The National Prison Divestment Campaign, launched last spring, includes a broad coalition of immigrant rights, criminal justice and other organizations targeting private prison companies like CCA and the GEO Group, the two largest private prison corporations in the United States.
Affecting companies’ bottom lines is just one of the campaigners’ aims. Their larger goal is to raise public awareness about an industry they claim not only profits from incarceration, but also drives local and national immigration and criminal justice policy.
“Divestment is a way to engage people where they are,” said Bob Libal, an organizer with Grassroots Leadership, a team of community organizers based in North Carolina and a member of the campaign. “You might not have a private prison in your community, but I bet you have a Wells Fargo, or another institution that is invested in and buying stock in these corporations.”

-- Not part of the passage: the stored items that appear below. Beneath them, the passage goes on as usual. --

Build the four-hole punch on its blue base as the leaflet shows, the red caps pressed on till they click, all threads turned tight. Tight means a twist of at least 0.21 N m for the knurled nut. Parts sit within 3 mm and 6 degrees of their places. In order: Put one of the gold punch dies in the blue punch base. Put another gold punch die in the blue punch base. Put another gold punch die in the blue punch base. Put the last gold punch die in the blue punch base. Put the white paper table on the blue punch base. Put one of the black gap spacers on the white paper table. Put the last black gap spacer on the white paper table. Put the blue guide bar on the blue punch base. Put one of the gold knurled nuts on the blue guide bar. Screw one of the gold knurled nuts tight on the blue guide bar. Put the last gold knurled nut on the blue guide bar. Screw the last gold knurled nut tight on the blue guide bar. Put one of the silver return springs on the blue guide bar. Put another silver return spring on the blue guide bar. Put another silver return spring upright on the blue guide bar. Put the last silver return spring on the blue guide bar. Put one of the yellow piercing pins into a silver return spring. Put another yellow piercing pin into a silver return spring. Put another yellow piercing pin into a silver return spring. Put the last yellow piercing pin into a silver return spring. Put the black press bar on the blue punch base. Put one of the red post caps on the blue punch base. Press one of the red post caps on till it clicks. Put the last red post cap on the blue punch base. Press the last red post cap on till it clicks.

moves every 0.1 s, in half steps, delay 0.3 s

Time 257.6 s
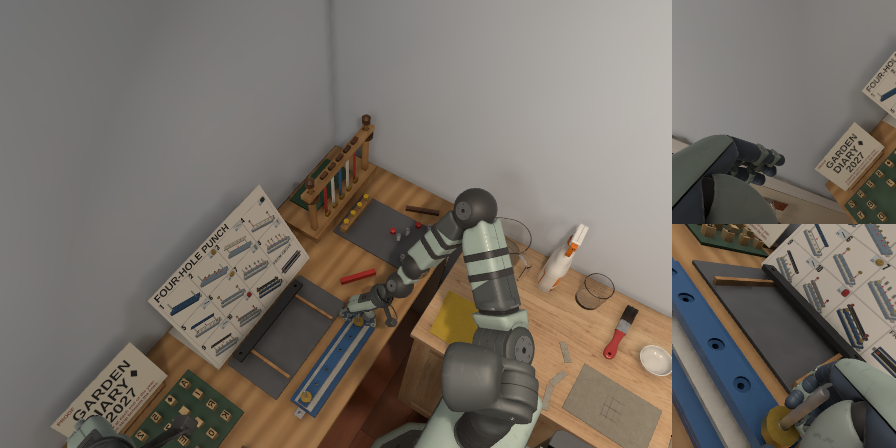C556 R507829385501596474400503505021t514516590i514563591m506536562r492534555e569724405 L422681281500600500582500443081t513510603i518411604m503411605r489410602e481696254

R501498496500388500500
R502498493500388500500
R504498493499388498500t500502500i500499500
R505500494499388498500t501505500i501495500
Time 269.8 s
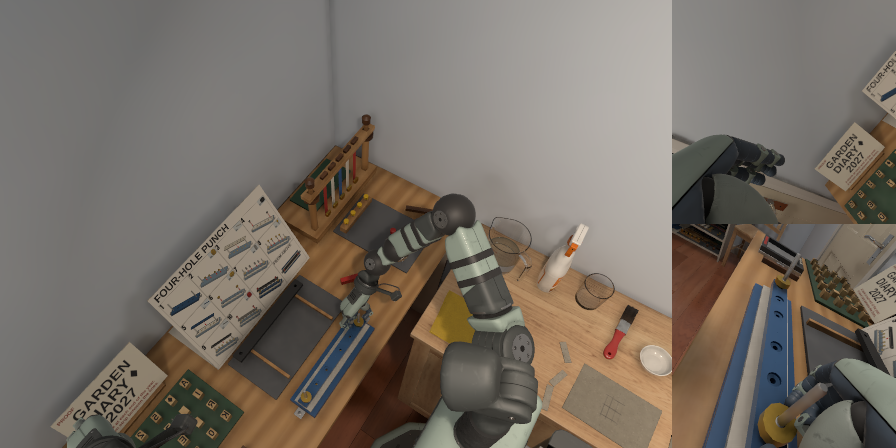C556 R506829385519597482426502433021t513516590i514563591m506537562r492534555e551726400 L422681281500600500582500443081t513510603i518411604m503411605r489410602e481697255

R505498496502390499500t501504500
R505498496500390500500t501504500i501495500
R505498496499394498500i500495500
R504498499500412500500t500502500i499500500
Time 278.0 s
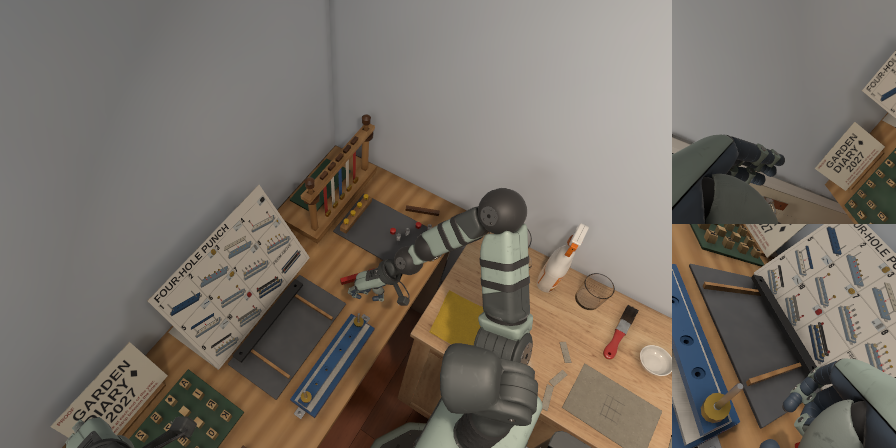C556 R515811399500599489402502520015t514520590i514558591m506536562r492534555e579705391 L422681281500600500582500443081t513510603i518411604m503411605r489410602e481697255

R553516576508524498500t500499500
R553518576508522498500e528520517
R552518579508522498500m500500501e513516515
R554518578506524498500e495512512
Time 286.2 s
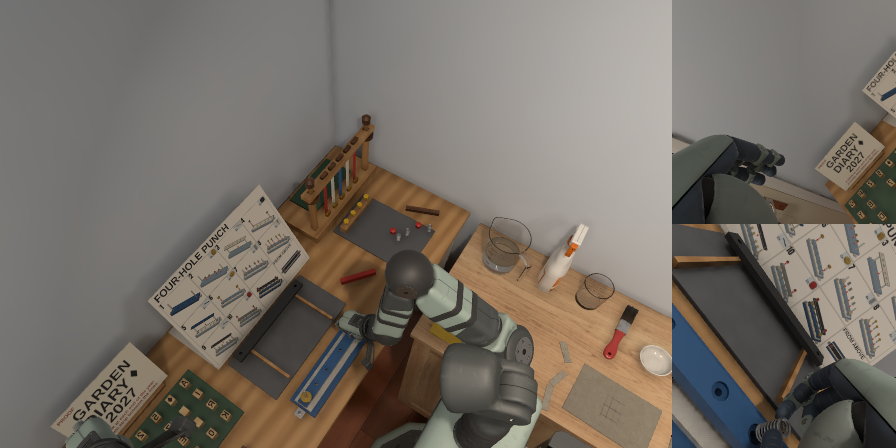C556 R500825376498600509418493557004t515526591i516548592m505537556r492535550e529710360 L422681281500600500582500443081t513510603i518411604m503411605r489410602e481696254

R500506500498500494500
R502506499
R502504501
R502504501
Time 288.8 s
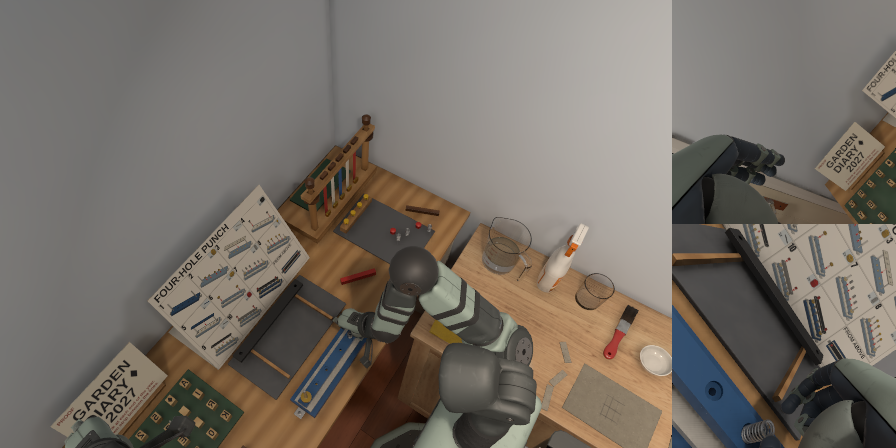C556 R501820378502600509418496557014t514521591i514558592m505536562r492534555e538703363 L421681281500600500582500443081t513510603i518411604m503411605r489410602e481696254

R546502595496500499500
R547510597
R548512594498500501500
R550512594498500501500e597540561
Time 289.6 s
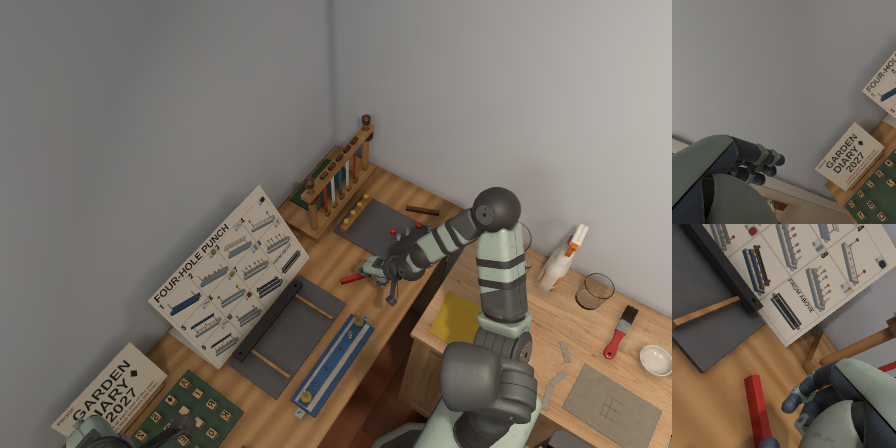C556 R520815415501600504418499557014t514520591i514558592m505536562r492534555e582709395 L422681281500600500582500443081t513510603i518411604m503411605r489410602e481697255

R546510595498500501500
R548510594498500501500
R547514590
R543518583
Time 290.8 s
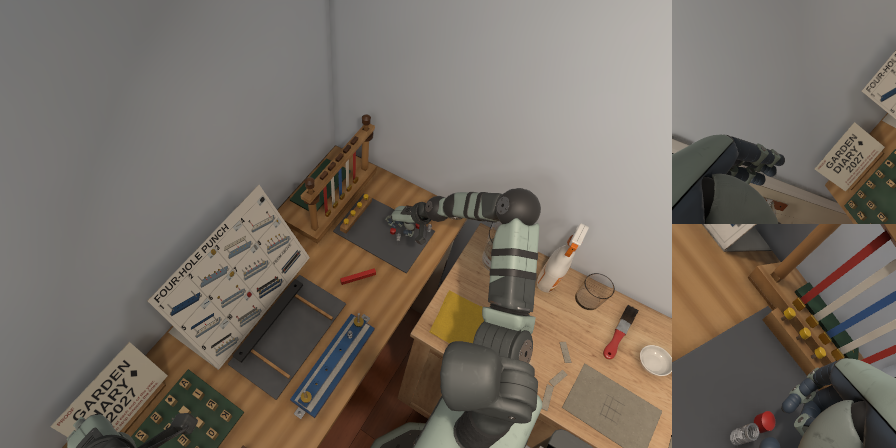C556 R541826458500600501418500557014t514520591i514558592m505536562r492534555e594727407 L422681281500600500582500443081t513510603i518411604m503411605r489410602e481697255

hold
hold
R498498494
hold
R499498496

“These are publicly traded corporations,” he added. “And they should be held accountable.”
16 Cities Targeted
On Jan. 24, the campaign launched events in 16 cities—including Salt Lake City and Boston—during a coordinated national day of action. Activists, including some with Occupy Miami, were arrested in Boca Raton, Fla., for protesting investors’ ties to prison companies and immigration detention centers at the GAIM hedge fund conference.
In the past year activists have staged protests at financial firms, including “occupations” of branches of Wells Fargo, which holds stock in the GEO Group. The campaign has claimed some noteworthy successes in addition to the Methodist Church decision.
Last February, Pershing Square Capital Management, a powerful hedge fund run by investor Bill Ackman, unloaded about 3.4 million shares of its stock, despite having called it an “attractive investment” in a letter to investors only two months prior.
Pershing Square had been the campaign’s first target. Pershing bought into CCA in 2009, and at one time owned 10 percent of the company, the largest share of any single investor. But the partial sell-off spurred protesters to push the company even further.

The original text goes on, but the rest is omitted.